Step 1: Reload base model and merge
from transformers import AutoModelForCausalLM, AutoTokenizer
from peft import PeftModel
import torch
# Reload the base model in serving precision
base_model = AutoModelForCausalLM.from_pretrained(
"mistralai/Mistral-7B-v0.1",
torch_dtype=torch.bfloat16,
device_map="auto",
)
tokenizer = AutoTokenizer.from_pretrained("mistralai/Mistral-7B-v0.1")
# Load your trained adapter on top of the base model
peft_model = PeftModel.from_pretrained(base_model, "./output/checkpoint-final")
# Merge adapter weights into base model — returns a plain transformers model
merged = peft_model.merge_and_unload()
# Save locally
merged.save_pretrained("./merged-mistral-7b")
tokenizer.save_pretrained("./merged-mistral-7b")
print("Saved — no PEFT library needed to load this checkpoint")

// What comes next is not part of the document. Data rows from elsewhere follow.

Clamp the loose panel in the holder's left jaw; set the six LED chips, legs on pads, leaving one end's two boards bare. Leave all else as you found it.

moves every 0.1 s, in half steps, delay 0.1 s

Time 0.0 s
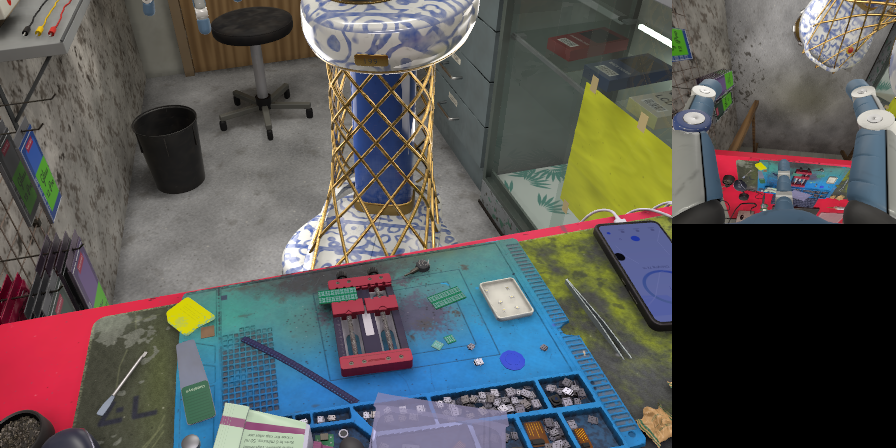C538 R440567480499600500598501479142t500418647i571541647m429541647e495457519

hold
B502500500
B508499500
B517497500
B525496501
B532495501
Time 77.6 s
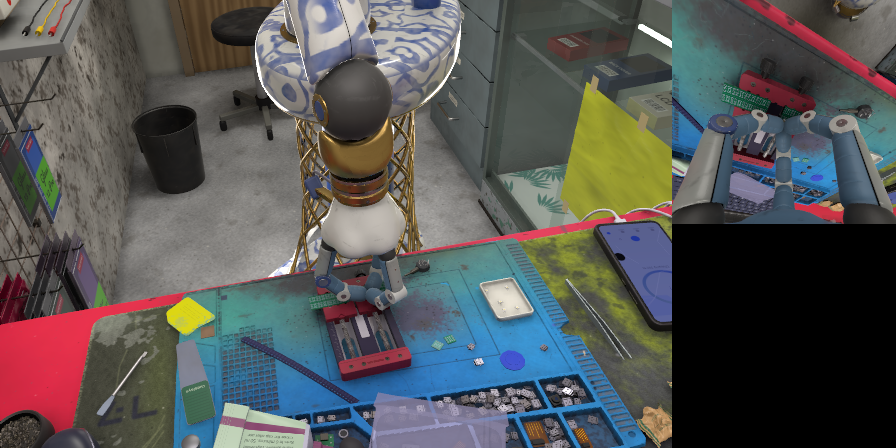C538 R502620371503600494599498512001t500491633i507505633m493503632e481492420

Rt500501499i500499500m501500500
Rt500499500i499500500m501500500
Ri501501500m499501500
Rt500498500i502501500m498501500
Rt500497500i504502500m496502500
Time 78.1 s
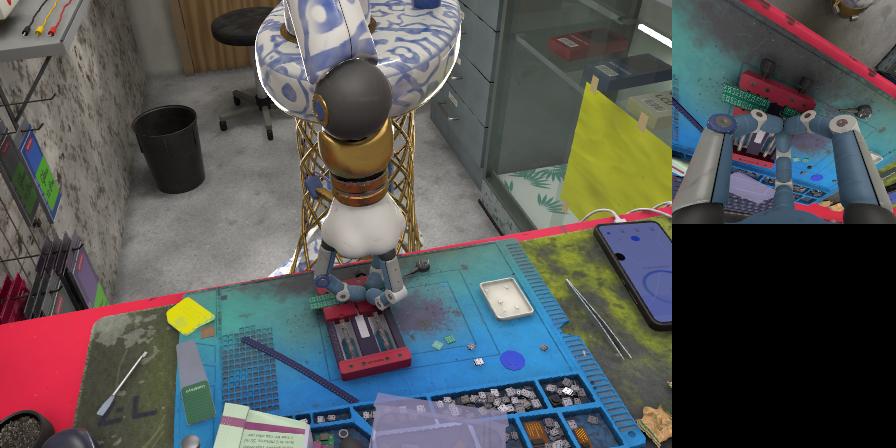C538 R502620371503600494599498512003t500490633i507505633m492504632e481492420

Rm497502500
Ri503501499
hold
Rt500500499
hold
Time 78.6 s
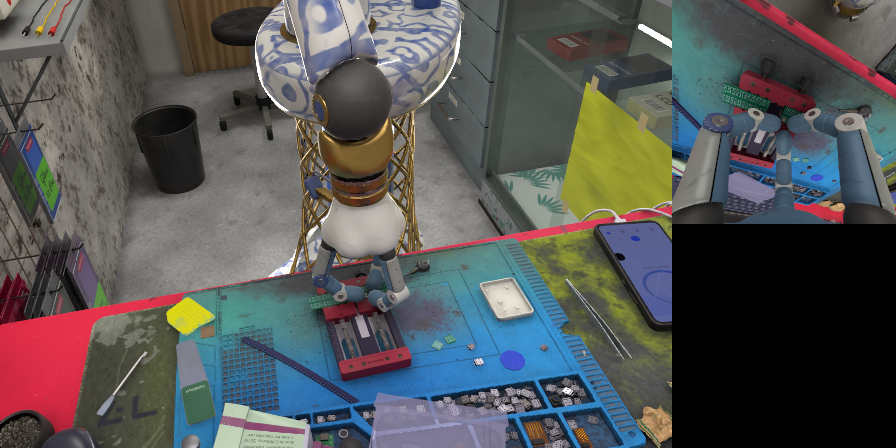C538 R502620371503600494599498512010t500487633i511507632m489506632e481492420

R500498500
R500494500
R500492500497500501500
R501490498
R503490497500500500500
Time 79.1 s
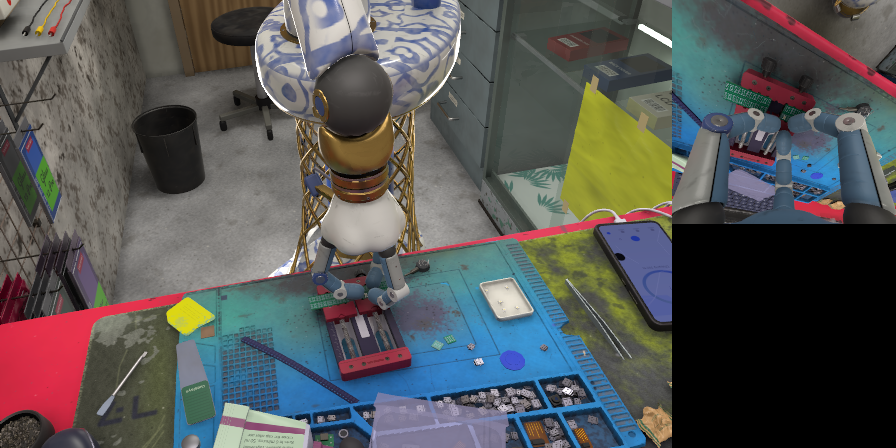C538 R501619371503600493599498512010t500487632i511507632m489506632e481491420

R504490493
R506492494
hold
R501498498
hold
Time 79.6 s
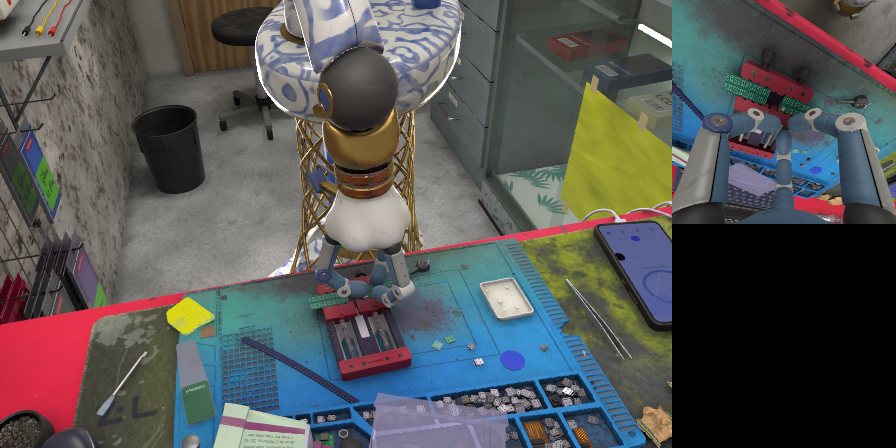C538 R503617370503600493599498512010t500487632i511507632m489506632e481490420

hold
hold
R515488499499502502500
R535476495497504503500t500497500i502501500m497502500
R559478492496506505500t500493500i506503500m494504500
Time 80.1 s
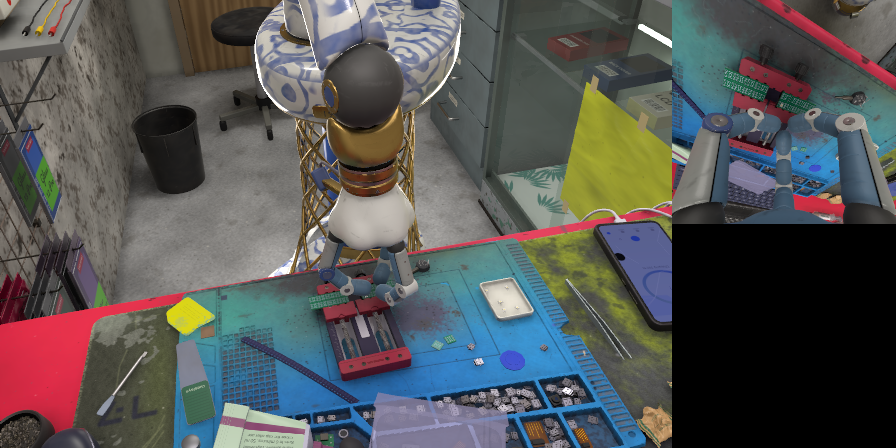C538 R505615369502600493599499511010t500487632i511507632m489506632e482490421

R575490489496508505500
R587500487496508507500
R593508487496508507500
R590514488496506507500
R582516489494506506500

merge_and_unload() computes W_merged = W_base + (B x A) x (alpha / r) once for every LoRA layer and stores the result. The adapter checkpoint is no longer needed after this step.
Memory note: merging requires loading both base weights and adapter simultaneously — expect ~16 GB RAM for a 7B model in bfloat16. Run this in the same Colab session as training (base already loaded) rather than reloading cold.
Step 2: Push to HuggingFace Hub
# Authenticate first (one-time)
huggingface-cli login # or: export HF_TOKEN=hf_...
# Push merged model to your Hub repo (add private=True for a private repo)
merged.push_to_hub("yourusername/mistral-7b-custom-v1")
tokenizer.push_to_hub("yourusername/mistral-7b-custom-v1")
print("Live at huggingface.co/yourusername/mistral-7b-custom-v1")
Large models are automatically sharded into ~10 GB files. The Hub stores all shards and serves them via CDN — anyone with the repo ID can pull the model.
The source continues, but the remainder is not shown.